The federal budget deficit is projected to increase further this year to US$900 billion and to exceed US$1 trillion beginning in 2022, according to the Congressional Budget Office.
National debt reached almost US$22 trillion in 2018, up from US$20.2 trillion in the previous year, according to the U.S. Treasury. Debt held by the public was US$16.1 trillion and intragovernmental holdings were US$5.87 trillion.
Overall, inflation was estimated at 2.4% last year, the highest level since 2011, according to the IMF.
In January 2019, the nationwide unemployment rate stood at 4%, up from 3.9% in December, 3.7% in November and 3.8% in October 2018, mainly due to the US federal government shutdown from December 22, 2018 to January 25, 2019 – the longest US government shutdown in history, according to the Bureau of Labor Statistics (BLS). Though it is still lower than last year’s 4.1% jobless rate and the recent peak of 9.6% in 2010.

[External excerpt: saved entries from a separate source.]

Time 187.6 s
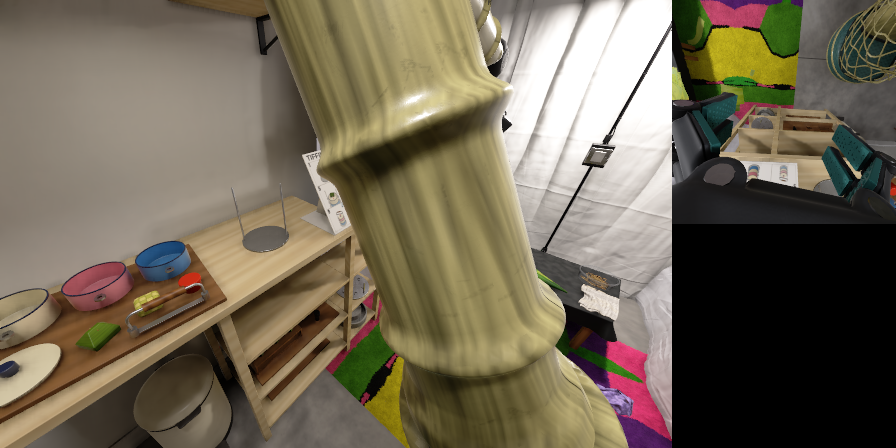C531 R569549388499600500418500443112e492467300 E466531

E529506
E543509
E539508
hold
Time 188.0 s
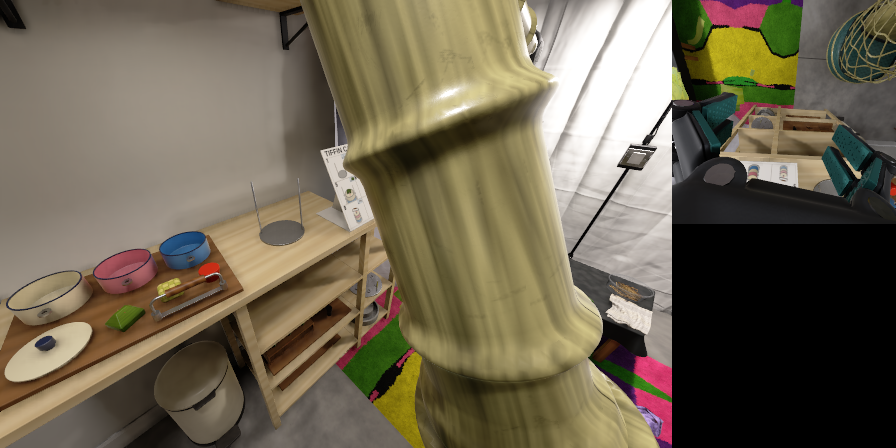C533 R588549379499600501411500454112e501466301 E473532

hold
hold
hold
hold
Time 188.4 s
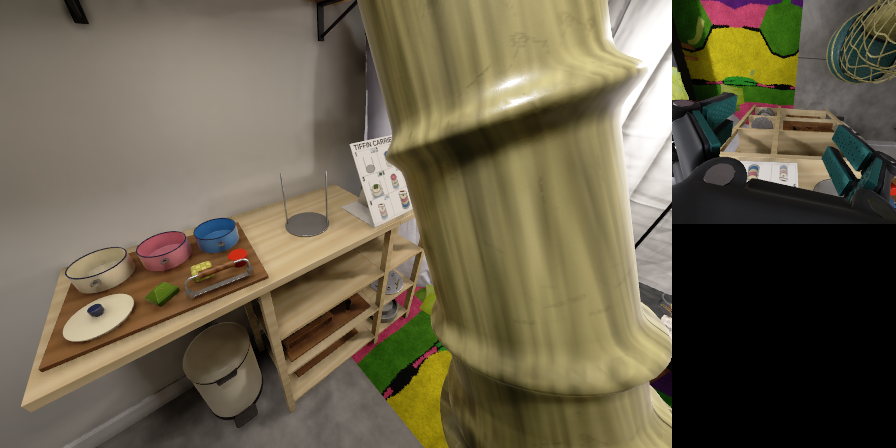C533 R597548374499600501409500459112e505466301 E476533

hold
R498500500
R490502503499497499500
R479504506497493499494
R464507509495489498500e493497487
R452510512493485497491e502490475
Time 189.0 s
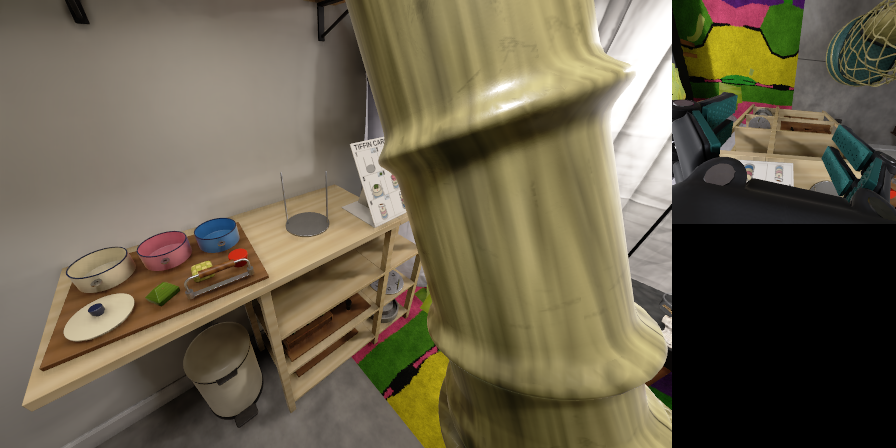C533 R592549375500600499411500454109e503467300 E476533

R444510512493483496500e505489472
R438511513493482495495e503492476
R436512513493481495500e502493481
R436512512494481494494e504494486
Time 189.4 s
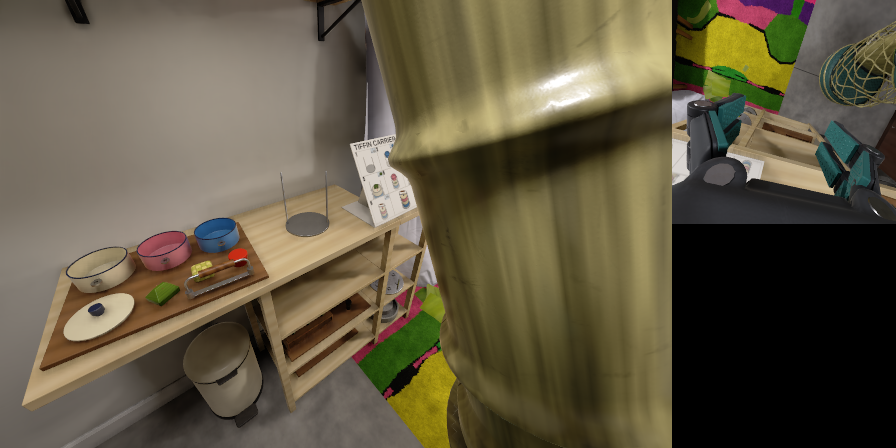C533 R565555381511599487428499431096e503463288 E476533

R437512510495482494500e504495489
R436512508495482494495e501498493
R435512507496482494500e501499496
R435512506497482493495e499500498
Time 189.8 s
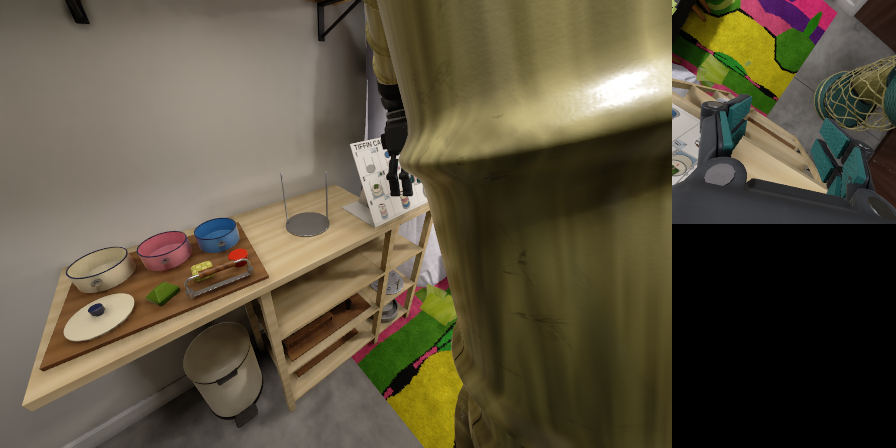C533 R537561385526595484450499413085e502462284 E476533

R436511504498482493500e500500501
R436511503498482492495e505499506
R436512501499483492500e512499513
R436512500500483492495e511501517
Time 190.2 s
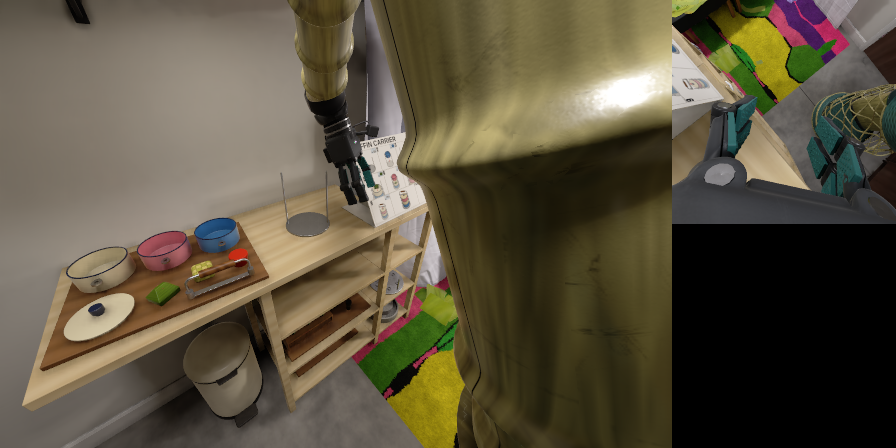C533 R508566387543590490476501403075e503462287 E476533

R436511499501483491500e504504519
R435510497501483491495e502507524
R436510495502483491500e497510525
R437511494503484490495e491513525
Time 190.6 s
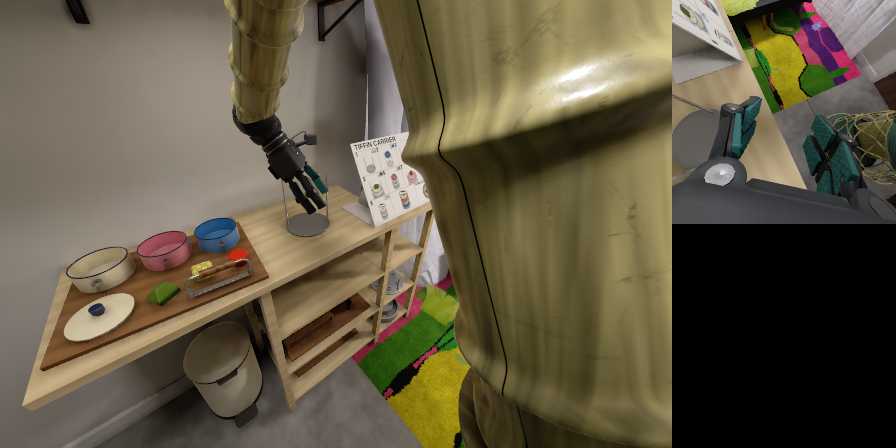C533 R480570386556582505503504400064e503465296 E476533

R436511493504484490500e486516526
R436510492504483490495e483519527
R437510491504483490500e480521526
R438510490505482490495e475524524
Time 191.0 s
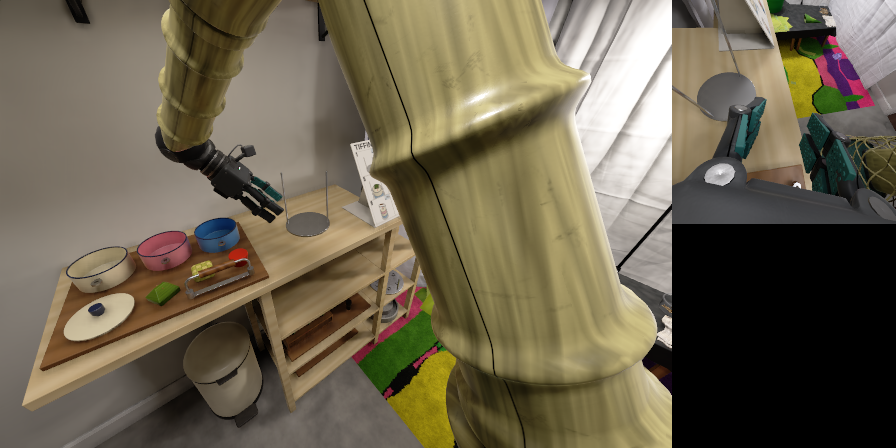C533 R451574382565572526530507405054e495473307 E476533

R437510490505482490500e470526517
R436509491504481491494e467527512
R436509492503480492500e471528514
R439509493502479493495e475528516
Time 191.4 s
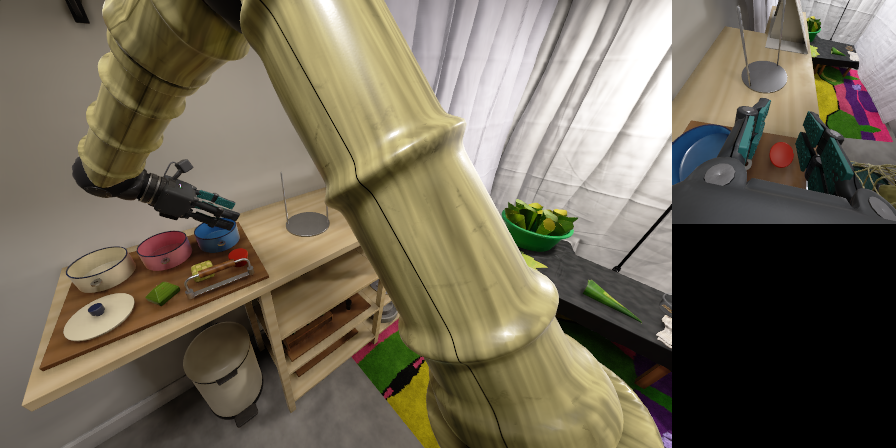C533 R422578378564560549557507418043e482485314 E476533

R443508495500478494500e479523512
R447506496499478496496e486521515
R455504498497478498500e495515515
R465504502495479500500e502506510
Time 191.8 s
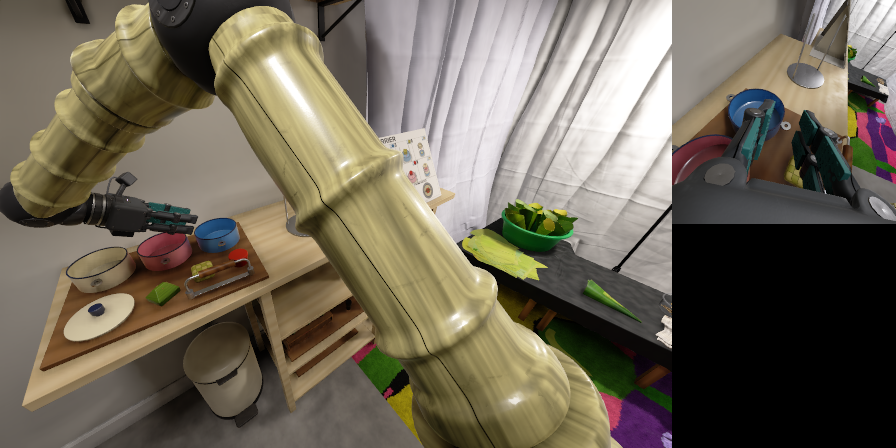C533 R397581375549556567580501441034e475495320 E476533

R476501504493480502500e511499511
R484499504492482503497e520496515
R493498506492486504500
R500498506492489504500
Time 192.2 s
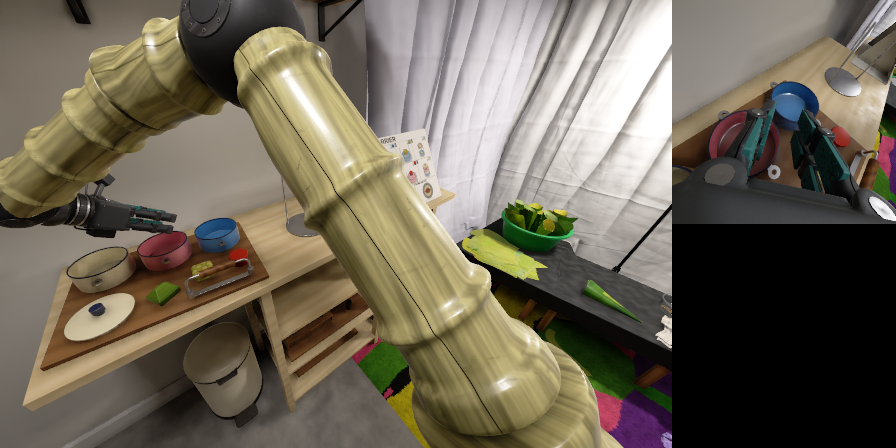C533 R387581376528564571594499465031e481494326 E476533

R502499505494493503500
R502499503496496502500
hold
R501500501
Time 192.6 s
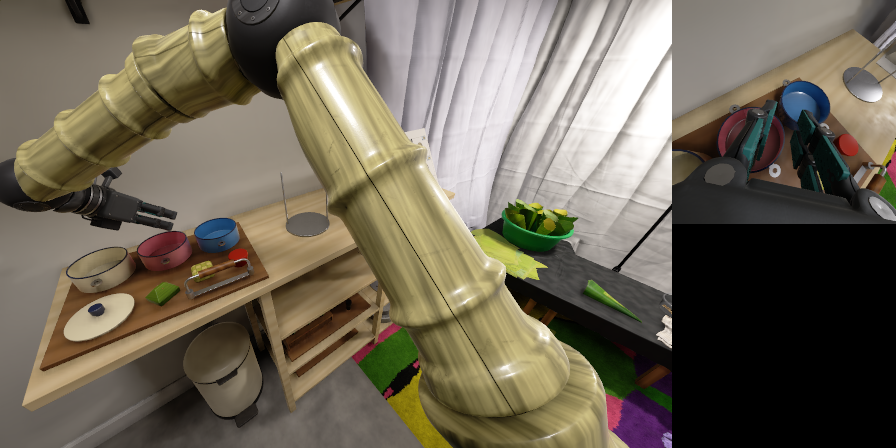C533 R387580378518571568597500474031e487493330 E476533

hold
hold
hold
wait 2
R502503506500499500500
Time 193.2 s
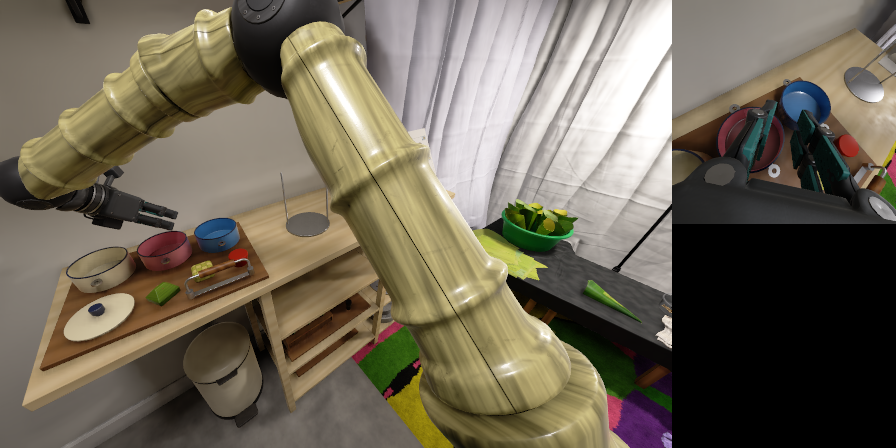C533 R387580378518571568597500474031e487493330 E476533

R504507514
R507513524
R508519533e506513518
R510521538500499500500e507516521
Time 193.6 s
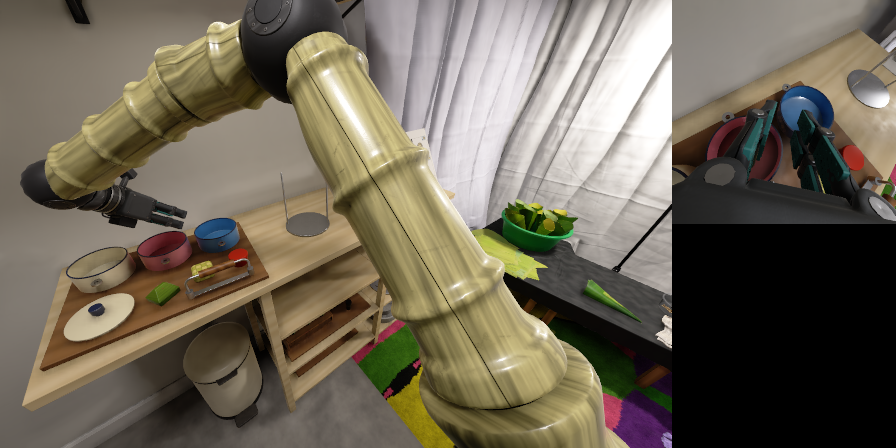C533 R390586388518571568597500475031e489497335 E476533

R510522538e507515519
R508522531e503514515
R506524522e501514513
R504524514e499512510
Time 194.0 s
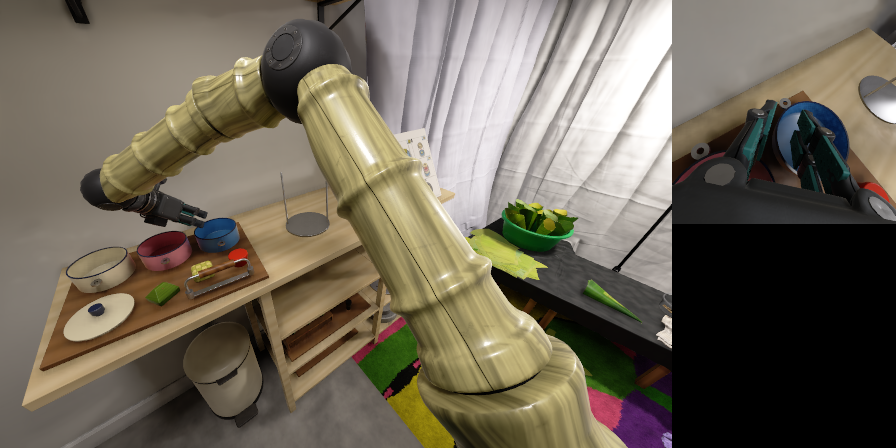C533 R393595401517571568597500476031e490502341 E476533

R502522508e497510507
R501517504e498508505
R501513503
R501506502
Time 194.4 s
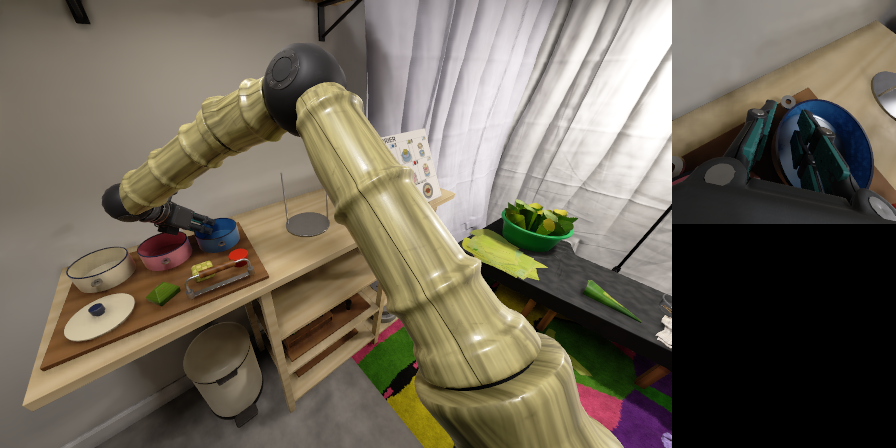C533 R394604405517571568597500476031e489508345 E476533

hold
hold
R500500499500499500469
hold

The labour market remains fundamentally strong, with the jobless rate projected to fall again in the coming months. The IMF expects the US unemployment rate to fall to 3.5% this year and to 3.4% in 2020.
The economy added a whopping 304,000 jobs in January 2019, after adding about 2.4 million jobs in 2018 – the strongest pace for hiring in three years.
The average hourly earnings increased by 3.2% to US$27.56 in January 2019 from a year earlier, slightly down from a 3.3% rise in December 2018, according to the BLS.